— Истина не бывает совместной. Истина, как и женщина на ночь, должна быть собственностью человека. Что же касается еды, то не сама по себе она интересует меня, — еда есть одна из форм выявления человеческого вкуса. Стол, по-моему, есть выразитель термина "ощущение", который и определяет всё на свете, не так ли?

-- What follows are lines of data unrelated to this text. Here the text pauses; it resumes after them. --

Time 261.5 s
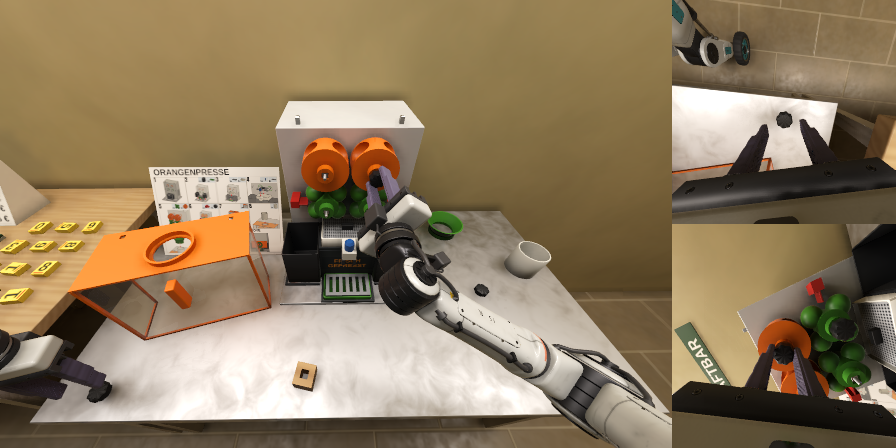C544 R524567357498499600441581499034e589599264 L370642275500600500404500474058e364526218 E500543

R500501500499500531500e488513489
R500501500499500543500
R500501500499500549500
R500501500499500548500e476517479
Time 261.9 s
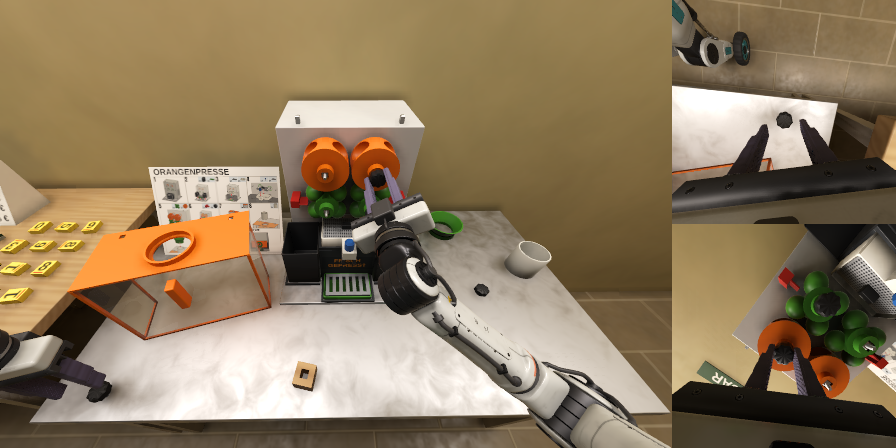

— Я пока еще не понял вас, сэр Даниель.

— Поясню. "Ощущение" и "вкус" увязаны нерасторжимо. Вкус может доставлять человеку как счастье, так и горе. Увы, исследуя предмет вкуса, я пришел к выводу, что человек значительно легче сносит горести, нежели счастье. Именно так! Холодный суп, простоявший в тепле, вызывает досадные ощущения: вас мутит, в животе начинает бурчать, из-за этого над вами смеется любовница, вы вне себя, а тут еще сосед неловко задевает вас локтем; вы не даете ему даже мгновения, чтобы он принес извинения, бьете его по лицу; дуэль назначена; вы сражаетесь на кинжалах; в самый ответственный момент у вас начинается новая схватка внизу живота; противник видит вашу слабость; удар — и вы ушли в небытие! Счастье, которое доставляет вам отменный вкус, не надоедает, вроде старой любовницы или капризного ребенка, я уже не говорю о благодетеле в канцелярии, пред которым вы обязаны благоговеть, ибо получаете с его подачи орден и чин…

— Наверное, вы не переписываете страницы своих манускриптов, — улыбнулся Епифанов. — Вы говорите так, будто слова являются вам за мгновение перед тем, как вы их произнесли.

— Когда манускрипт правят, это свидетельствует о плохой работе: литература, как и любовь, внезапна, и стратегия ее развития подчинена логике, неведомой нам… Итак, фазан… Чарли, фазан! И эль, много эля!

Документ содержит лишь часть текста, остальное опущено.